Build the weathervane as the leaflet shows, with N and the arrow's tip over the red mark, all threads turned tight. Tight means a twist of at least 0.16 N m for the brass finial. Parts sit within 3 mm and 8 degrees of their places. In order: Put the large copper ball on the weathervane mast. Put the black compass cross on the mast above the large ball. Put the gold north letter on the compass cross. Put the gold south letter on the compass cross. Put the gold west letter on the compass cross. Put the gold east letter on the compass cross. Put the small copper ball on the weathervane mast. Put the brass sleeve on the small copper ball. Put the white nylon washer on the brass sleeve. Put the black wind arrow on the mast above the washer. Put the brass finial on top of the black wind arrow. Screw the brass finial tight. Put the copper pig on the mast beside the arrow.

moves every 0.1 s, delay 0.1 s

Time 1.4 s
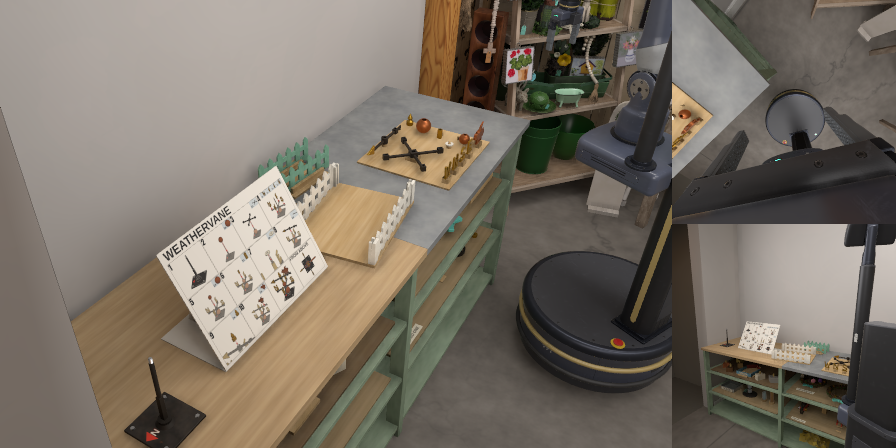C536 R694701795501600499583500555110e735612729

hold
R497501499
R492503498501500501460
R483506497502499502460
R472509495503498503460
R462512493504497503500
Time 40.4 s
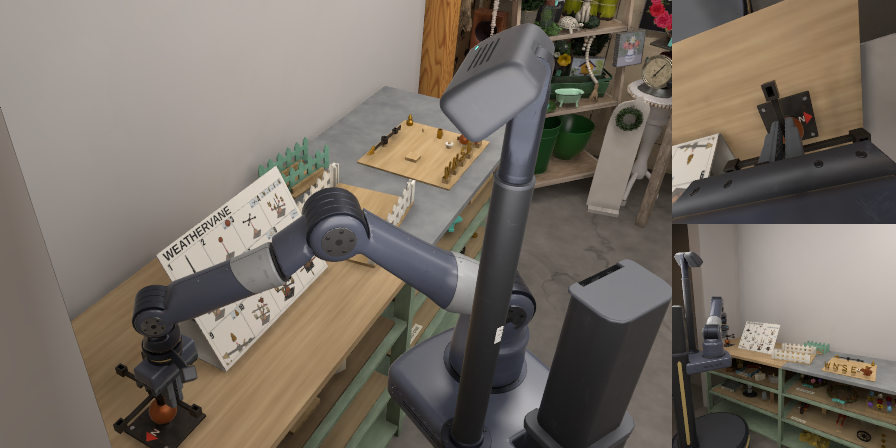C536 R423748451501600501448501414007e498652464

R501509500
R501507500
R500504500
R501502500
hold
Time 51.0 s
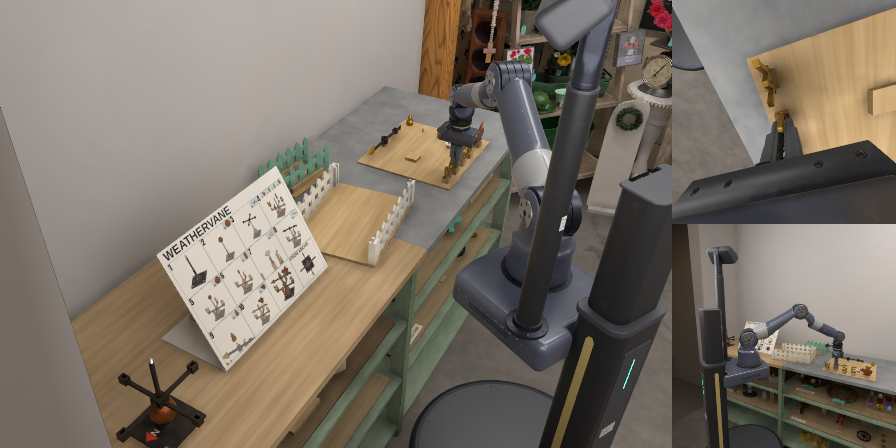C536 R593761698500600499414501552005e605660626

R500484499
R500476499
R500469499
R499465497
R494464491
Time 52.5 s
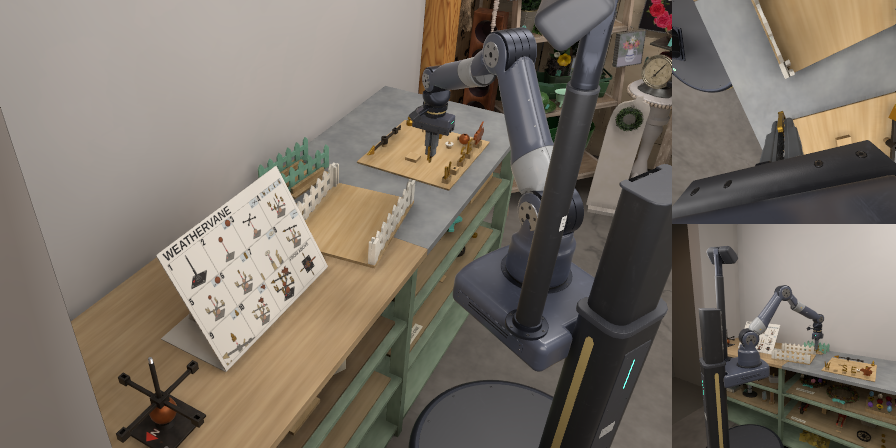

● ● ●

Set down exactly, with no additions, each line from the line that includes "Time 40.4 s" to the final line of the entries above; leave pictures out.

Time 40.4 s
C536 R423748451501600501448501414007e498652464

R501509500
R501507500
R500504500
R501502500
hold
Time 51.0 s
C536 R593761698500600499414501552005e605660626

R500484499
R500476499
R500469499
R499465497
R494464491
Time 52.5 s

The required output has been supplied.